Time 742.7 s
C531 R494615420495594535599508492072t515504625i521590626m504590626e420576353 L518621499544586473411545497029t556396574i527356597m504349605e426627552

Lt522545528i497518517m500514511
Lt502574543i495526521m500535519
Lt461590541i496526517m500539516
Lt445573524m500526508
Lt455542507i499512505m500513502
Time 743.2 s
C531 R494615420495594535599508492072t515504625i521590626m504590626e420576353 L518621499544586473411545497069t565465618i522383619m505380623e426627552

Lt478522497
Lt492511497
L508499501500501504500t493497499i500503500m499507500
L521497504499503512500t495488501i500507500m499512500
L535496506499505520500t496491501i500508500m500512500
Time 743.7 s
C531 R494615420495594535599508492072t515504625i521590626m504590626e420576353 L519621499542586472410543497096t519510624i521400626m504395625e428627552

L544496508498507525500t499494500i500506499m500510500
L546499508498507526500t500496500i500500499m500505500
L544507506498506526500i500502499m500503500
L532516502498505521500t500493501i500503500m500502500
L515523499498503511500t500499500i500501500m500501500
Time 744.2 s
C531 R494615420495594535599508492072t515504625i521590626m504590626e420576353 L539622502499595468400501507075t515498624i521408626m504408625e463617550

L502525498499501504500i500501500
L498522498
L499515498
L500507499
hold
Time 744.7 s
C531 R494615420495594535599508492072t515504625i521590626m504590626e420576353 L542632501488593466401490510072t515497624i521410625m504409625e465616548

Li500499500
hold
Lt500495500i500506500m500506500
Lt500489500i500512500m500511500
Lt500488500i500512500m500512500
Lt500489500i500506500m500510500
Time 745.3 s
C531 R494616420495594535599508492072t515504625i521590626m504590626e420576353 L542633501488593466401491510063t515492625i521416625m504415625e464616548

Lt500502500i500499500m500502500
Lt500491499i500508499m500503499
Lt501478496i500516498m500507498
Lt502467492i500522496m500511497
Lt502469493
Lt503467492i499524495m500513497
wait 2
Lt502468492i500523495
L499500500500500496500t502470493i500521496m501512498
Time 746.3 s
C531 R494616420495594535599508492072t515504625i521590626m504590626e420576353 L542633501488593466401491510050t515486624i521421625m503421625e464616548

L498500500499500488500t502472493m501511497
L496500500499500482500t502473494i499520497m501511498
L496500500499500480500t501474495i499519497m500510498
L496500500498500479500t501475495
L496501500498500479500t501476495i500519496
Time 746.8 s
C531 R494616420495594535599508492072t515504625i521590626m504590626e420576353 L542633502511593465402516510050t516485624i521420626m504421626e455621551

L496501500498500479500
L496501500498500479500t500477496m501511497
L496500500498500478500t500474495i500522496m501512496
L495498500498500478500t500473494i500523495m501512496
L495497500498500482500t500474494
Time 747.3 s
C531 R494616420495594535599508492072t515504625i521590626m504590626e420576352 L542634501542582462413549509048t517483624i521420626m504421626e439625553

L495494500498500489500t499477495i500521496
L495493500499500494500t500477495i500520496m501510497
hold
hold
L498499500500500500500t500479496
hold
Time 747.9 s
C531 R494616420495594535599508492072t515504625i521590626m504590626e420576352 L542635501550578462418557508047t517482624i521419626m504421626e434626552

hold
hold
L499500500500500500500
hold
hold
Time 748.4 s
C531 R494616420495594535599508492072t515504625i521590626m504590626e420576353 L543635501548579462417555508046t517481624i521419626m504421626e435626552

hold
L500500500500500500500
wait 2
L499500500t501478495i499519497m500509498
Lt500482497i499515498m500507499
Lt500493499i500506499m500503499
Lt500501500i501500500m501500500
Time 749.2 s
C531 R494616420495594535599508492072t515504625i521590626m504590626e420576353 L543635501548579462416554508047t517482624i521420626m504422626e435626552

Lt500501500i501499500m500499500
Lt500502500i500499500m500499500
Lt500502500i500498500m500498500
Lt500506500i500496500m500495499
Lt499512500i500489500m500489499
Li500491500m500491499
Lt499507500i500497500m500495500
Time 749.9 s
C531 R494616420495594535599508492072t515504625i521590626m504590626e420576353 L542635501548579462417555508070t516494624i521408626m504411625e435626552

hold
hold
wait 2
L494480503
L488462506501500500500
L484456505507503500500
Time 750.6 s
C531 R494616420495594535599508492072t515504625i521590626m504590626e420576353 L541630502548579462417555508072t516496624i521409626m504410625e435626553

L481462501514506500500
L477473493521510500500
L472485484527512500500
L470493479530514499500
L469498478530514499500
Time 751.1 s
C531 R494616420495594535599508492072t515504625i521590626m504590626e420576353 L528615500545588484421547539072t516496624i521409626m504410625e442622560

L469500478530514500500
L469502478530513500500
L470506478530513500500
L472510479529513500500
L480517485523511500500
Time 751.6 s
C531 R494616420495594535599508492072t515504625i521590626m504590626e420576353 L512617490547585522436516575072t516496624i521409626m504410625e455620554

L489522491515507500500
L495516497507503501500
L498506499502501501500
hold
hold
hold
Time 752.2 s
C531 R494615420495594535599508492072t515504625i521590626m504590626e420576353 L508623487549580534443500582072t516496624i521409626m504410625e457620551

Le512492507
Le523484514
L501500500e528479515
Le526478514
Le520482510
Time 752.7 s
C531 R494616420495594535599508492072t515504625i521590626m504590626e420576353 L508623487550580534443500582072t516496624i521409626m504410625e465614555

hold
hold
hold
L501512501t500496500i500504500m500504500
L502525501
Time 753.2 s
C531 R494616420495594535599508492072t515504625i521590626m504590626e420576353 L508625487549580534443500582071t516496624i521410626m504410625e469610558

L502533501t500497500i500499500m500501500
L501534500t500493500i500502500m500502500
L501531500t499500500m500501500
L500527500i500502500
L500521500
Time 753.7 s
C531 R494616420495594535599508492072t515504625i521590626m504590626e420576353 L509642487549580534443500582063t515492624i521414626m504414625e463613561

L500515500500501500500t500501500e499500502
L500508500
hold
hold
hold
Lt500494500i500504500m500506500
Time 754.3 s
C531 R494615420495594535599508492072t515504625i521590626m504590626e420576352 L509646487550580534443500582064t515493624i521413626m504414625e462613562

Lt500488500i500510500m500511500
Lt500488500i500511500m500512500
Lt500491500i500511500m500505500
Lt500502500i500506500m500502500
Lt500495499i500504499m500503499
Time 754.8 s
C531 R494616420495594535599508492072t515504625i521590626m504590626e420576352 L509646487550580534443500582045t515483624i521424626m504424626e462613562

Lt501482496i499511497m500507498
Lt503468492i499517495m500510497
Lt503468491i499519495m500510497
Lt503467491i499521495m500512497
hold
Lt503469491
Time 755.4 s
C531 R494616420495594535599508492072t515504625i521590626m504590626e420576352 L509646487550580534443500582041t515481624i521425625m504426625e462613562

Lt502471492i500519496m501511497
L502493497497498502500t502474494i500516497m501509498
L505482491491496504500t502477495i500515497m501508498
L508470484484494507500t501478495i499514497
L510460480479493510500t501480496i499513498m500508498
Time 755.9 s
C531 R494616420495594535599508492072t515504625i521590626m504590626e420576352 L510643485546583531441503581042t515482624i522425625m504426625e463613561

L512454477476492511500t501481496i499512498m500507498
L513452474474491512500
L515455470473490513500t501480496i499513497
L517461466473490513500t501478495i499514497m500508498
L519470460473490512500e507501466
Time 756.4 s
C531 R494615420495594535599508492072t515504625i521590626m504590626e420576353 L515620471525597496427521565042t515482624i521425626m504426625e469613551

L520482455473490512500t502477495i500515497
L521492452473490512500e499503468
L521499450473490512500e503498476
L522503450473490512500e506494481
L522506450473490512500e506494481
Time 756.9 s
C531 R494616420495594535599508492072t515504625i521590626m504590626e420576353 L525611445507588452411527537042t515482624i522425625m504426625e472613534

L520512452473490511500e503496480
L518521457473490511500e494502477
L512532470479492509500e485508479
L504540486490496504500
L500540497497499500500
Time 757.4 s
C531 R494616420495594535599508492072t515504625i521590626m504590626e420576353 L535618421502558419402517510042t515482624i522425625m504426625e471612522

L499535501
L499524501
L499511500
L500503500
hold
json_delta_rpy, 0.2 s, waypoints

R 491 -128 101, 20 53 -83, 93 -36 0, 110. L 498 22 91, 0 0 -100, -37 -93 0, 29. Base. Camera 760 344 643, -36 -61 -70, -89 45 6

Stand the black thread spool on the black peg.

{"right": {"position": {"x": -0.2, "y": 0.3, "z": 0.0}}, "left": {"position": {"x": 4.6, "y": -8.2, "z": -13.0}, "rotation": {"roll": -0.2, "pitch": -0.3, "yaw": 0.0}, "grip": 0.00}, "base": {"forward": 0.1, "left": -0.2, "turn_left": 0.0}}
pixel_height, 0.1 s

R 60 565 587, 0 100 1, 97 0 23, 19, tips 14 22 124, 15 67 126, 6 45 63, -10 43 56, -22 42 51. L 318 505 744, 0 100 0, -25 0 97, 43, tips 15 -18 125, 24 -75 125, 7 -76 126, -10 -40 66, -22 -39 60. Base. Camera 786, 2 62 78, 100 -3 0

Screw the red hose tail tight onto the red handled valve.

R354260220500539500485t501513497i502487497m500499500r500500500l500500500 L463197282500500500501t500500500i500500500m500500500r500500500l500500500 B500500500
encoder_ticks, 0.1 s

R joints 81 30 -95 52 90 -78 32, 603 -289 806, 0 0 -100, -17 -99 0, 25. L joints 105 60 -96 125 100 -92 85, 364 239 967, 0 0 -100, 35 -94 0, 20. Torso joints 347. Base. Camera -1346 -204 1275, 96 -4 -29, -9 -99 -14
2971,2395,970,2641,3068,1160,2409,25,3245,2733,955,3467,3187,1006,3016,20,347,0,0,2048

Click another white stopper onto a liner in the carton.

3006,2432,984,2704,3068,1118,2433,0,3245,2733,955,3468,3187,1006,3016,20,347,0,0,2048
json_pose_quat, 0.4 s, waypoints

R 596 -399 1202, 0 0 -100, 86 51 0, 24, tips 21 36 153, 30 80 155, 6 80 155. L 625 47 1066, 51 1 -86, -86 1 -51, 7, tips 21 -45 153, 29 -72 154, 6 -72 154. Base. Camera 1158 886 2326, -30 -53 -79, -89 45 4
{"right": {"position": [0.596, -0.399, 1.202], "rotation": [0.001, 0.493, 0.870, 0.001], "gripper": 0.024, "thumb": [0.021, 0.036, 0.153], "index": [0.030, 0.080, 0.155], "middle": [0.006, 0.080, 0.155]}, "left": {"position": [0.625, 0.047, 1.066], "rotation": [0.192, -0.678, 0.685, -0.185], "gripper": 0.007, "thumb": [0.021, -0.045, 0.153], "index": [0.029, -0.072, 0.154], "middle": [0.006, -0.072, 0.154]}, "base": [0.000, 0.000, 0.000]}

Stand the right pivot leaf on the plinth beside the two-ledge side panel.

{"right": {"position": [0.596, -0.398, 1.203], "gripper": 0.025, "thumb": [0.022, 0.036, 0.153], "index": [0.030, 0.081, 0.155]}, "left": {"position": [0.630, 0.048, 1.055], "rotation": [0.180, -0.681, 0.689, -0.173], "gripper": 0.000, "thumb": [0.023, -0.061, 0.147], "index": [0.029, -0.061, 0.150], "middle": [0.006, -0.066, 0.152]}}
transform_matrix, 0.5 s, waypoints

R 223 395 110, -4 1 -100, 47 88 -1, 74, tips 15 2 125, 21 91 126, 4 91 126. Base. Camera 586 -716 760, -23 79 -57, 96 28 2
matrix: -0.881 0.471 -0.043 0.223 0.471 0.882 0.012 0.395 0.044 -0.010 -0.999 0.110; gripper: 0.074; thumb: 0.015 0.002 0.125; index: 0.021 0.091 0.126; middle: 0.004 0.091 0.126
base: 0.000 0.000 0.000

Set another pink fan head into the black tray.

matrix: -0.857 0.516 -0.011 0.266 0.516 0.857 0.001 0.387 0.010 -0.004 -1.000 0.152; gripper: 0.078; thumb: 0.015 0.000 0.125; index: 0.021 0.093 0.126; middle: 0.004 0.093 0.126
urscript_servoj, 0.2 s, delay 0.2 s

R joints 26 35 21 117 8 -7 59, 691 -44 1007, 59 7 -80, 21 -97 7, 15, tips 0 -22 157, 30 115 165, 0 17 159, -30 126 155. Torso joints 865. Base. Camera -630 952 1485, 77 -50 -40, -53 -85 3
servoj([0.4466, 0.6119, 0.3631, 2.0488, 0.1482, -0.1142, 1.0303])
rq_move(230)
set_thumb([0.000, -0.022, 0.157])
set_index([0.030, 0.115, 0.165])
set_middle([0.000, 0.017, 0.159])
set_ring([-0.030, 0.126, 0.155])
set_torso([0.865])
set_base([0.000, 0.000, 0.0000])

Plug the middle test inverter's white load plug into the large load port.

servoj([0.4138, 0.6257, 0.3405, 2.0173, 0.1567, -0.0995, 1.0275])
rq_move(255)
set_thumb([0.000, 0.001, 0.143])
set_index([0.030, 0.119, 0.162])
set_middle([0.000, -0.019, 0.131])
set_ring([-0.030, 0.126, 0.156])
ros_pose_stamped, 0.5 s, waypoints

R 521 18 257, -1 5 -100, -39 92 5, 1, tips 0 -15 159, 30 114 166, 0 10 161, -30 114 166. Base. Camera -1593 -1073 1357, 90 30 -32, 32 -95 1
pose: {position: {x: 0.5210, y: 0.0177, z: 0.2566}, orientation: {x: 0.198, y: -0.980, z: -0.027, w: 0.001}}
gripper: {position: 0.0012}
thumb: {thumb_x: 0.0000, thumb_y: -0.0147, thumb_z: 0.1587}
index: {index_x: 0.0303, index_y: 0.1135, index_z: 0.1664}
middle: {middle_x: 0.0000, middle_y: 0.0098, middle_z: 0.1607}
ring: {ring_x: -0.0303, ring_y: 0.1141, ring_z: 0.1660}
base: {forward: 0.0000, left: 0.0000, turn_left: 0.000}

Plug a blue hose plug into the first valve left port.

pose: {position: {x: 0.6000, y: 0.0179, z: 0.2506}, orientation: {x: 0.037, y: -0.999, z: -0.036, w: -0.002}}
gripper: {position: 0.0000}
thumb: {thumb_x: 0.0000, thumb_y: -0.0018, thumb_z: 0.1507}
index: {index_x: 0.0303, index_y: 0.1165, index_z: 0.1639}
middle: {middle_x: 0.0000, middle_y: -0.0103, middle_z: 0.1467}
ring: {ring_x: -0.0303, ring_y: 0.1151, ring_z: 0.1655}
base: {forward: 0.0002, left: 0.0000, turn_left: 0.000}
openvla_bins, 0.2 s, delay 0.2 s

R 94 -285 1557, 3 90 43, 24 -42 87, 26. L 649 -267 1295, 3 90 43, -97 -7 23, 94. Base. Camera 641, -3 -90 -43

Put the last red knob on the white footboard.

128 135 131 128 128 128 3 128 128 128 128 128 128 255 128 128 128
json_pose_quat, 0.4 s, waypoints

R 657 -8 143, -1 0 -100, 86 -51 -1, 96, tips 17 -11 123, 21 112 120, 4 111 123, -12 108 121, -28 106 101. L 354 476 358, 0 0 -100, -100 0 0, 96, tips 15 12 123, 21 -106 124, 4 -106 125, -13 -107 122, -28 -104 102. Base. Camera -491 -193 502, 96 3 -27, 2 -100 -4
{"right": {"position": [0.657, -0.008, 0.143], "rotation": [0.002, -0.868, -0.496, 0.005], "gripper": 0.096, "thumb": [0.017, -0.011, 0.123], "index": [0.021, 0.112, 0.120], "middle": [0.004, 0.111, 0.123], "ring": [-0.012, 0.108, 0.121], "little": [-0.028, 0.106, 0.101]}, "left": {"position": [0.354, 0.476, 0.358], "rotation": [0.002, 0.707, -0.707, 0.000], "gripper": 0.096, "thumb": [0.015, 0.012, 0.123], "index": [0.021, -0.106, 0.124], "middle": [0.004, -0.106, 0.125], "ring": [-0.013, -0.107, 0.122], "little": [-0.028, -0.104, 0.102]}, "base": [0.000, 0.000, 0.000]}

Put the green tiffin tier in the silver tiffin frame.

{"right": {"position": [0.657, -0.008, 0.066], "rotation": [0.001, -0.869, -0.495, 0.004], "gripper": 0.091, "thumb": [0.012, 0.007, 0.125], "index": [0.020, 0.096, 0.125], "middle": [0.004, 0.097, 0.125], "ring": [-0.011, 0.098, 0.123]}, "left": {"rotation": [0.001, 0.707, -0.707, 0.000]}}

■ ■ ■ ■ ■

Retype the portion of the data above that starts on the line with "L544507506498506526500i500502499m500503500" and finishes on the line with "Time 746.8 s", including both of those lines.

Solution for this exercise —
L544507506498506526500i500502499m500503500
L532516502498505521500t500493501i500503500m500502500
L515523499498503511500t500499500i500501500m500501500
Time 744.2 s
C531 R494615420495594535599508492072t515504625i521590626m504590626e420576353 L539622502499595468400501507075t515498624i521408626m504408625e463617550

L502525498499501504500i500501500
L498522498
L499515498
L500507499
hold
Time 744.7 s
C531 R494615420495594535599508492072t515504625i521590626m504590626e420576353 L542632501488593466401490510072t515497624i521410625m504409625e465616548

Li500499500
hold
Lt500495500i500506500m500506500
Lt500489500i500512500m500511500
Lt500488500i500512500m500512500
Lt500489500i500506500m500510500
Time 745.3 s
C531 R494616420495594535599508492072t515504625i521590626m504590626e420576353 L542633501488593466401491510063t515492625i521416625m504415625e464616548

Lt500502500i500499500m500502500
Lt500491499i500508499m500503499
Lt501478496i500516498m500507498
Lt502467492i500522496m500511497
Lt502469493
Lt503467492i499524495m500513497
wait 2
Lt502468492i500523495
L499500500500500496500t502470493i500521496m501512498
Time 746.3 s
C531 R494616420495594535599508492072t515504625i521590626m504590626e420576353 L542633501488593466401491510050t515486624i521421625m503421625e464616548

L498500500499500488500t502472493m501511497
L496500500499500482500t502473494i499520497m501511498
L496500500499500480500t501474495i499519497m500510498
L496500500498500479500t501475495
L496501500498500479500t501476495i500519496
Time 746.8 s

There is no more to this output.